Here’s how to make it red (color code 0;31):

[deploy@sw29 abstracted]$ echo $PS1
[\u@\h \W]\$
[deploy@sw29 abstracted]$ export PS1="\e[0;31m[\u@\h \W]\$ \e[m "
[deploy@sw29 abstracted]

Here’s how to make it yellow (color code 0;33):

[deploy@sw29 abstracted]$ export PS1="\e[0;33m[\u@\h \W]\$ \e[m "
[deploy@sw29 abstracted]


Opaque to transparent gradient on layers in GIMP

Thursday, June 19th, 2008

1. Turn on Alpha channels (Layers/Transparency/Add alpha channels) if not already done
2. Click on the Gradient tool (L shortcut)
3. In the toolbox window under the tools appears the properties for the Gradient tool.
4. Click on the big rectangular icon and you see the setting by default is usually FG to BG (meaning the gradient will appear between the foreground color and the background color, with no transparency)
5. In the drop-down list that appeared select “FG to transparent
6. Choose you foreground color
7. On the layer, use the gradient tool by clicking and maintaining the left mouse button, moving the mouse in the direction of the gradient, and releasing the button where you want the gradient to stop (the layer will be totally transparent starting from where the mouse was pointing when you released the button)

Loops in Bash scripting

Wednesday, June 18th, 2008

Here is a quick snippet of bash scripting to build a loop:

for fruit in "apple red" "banana yellow" "pear green"
   set -- $fruit           #parses the variable $fruit and sets the positional vars ($1, $2, $3,...)
   echo "The fruit named $1 is of color $2";

Undo committed changes in SVN

Tuesday, June 17th, 2008

Your last revision 505 of a file should have never happened?
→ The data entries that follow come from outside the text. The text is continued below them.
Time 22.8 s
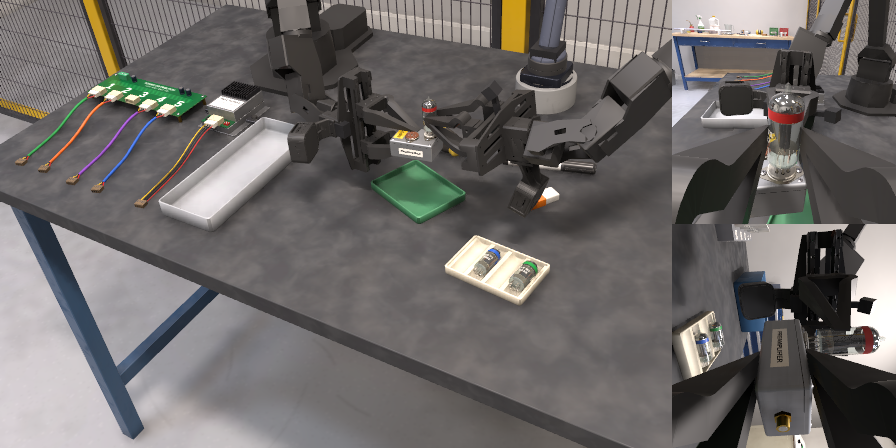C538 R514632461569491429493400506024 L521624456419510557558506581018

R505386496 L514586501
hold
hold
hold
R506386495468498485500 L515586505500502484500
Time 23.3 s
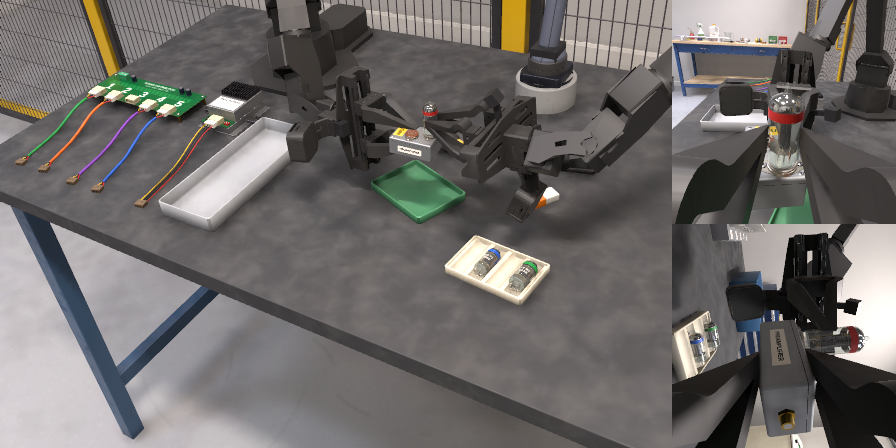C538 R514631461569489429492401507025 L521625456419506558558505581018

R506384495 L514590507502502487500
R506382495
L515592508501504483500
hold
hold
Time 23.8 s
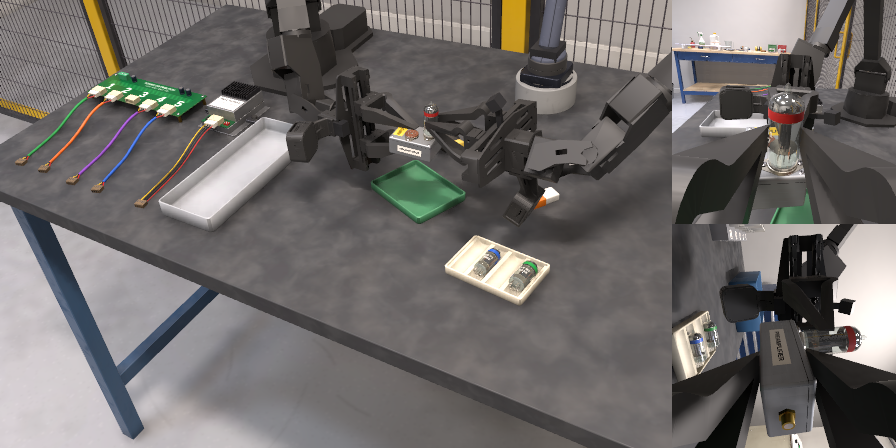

You want to revert to 497? Here’s how:

svn merge -r 505:497 bank.php
svn commit

It will bring back locally bank.php to revision 497.
And if you commit right away, it will commit 497, like if commit 505 never happened

Detailed explanation from the SVN manual

Ignore SVN directories in GREP searches

Monday, June 16th, 2008

SVN hidden directories cache a lot of temporary files. Most of the time when you do a recursive GREP you don’t need to go through them.

You can avoid exploring those sub-directories either manually every time you grep:

grep -r --exclude=\*.svn\*

Or set the GREP_OPTIONS environment variable, either in your .bashrc or by exporting it in your command line like so:


Adding this command to .bashrc will make it permanent, even next time you log in again.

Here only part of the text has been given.